Les taux réduits pour les PME

Les petites et moyennes entreprises (PME) ont également la possibilité de bénéficier d’un taux réduit de 15% sur la première tranche de 38 120 euros de bénéfices, à condition de respecter certaines conditions. Le chiffre d’affaires doit être inférieur à 10 millions d’euros, et au moins 75% du capital doit être détenu par des personnes physiques ou par des sociétés n’ayant pas le statut de société mère.

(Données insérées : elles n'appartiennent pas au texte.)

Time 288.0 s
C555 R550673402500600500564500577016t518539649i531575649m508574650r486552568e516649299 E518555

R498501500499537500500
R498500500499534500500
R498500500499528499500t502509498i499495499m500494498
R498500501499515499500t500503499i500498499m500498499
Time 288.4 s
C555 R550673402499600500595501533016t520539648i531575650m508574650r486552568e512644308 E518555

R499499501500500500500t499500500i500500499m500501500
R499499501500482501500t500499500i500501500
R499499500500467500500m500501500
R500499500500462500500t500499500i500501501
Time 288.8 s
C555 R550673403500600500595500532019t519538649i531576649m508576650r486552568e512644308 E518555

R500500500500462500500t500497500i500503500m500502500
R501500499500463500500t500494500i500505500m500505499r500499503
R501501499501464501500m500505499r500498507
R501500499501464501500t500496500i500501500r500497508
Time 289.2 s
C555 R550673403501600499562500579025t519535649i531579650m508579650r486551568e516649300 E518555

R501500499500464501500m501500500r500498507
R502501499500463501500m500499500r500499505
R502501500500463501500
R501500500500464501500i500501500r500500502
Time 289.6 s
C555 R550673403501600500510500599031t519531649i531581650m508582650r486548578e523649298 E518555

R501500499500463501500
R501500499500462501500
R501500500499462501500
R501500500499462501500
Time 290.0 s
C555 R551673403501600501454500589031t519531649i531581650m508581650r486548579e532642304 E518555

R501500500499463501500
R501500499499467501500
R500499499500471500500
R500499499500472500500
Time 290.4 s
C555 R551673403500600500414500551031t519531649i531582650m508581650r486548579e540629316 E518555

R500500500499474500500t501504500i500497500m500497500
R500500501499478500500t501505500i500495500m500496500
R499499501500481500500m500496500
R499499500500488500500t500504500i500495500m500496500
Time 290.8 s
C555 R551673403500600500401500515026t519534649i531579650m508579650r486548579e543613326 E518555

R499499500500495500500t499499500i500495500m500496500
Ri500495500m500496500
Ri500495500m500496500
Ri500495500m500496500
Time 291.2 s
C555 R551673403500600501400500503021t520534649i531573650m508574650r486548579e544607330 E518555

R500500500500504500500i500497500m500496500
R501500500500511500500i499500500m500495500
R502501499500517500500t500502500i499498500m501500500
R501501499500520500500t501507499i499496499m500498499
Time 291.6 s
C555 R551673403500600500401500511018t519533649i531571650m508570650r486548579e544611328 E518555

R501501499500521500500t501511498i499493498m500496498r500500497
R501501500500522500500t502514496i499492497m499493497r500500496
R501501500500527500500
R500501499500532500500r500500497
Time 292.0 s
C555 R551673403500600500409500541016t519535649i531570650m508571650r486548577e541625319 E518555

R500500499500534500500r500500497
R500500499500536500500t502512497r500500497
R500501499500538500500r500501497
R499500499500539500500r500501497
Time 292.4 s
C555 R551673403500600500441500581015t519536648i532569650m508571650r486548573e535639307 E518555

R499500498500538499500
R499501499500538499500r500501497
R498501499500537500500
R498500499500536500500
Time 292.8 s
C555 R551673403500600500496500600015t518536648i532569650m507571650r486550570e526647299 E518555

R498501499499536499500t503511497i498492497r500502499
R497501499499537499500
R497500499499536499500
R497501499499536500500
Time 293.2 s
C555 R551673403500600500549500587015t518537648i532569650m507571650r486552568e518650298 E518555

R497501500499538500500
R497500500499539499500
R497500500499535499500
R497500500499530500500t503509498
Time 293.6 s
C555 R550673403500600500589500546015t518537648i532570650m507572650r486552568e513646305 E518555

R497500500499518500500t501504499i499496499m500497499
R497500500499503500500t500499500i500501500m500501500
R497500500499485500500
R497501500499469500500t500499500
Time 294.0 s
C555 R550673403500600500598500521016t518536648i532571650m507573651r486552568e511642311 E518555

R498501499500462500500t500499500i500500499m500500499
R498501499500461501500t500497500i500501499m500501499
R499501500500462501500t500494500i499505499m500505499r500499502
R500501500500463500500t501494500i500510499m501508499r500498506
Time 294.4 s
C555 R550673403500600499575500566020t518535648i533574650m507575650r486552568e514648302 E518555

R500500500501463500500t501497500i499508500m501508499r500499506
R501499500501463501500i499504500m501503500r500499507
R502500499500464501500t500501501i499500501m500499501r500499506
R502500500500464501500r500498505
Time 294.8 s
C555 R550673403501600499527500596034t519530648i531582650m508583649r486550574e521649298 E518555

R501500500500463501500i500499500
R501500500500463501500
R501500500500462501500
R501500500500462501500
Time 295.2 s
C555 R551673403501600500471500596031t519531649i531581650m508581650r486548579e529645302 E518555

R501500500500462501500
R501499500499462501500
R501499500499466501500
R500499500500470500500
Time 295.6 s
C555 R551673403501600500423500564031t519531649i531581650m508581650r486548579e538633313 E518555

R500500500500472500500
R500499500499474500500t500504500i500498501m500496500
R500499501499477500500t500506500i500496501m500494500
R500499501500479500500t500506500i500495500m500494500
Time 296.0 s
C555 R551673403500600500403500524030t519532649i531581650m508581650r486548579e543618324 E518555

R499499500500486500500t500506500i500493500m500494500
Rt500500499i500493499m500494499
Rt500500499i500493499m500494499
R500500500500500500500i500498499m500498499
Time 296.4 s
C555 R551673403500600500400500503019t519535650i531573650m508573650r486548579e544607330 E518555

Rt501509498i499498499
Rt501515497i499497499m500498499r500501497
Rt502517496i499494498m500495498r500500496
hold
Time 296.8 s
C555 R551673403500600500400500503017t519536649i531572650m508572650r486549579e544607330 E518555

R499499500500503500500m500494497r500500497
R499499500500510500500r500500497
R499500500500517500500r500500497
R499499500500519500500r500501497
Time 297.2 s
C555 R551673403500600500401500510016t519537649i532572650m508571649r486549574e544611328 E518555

Cette mesure vise à ancrer davantage les PME dans une dynamique de croissance tout en soutenant leur développement.

Calendrier récapitulatif de la réforme

Pour une meilleure compréhension, il est important de se référer à un calendrier qui résume les différentes étapes de cette réforme. Voici un tableau synthétisant les taux d’imposition selon les exercices comptables ouvrant en fonction des différentes dates :

Exercice comptable ouvrant en Jusqu’à 38 120 € de bénéfices Jusqu’à 500 000 € de bénéfices Le reste
2019 15 % 28 % 31 %
2020 15 % 28 % 31 %
2021 15 % 26,5 % 27,5 %
2022 15 % 25 % 27,5 %

Implications futures et réévaluations

La mise en place de cette réforme doit également être considérée avec prudence, car elle est sujette à des révisions chaque année lors de l’examen de la Loi de finances. Les entreprises doivent donc se tenir informées des changements potentiels qui pourraient survenir. Cette flexibilité du système fiscal français représente un atout, mais également un défi pour les entrepreneurs qui doivent constamment évaluer l’impact de ces modifications sur leurs activités.

En somme, la réforme de l’impôt sur les sociétés vise à adapter le taux d’imposition sur de nombreuses années, allant ainsi vers une fiscalité plus bénéfique pour les entreprises, et en particulier les PME. Grâce à un calendrier clair et à des mesures incitatives, le gouvernement encourage l’investissement et le développement économique, tout en permettant aux entreprises de planifier et d’optimiser leur performance fiscale.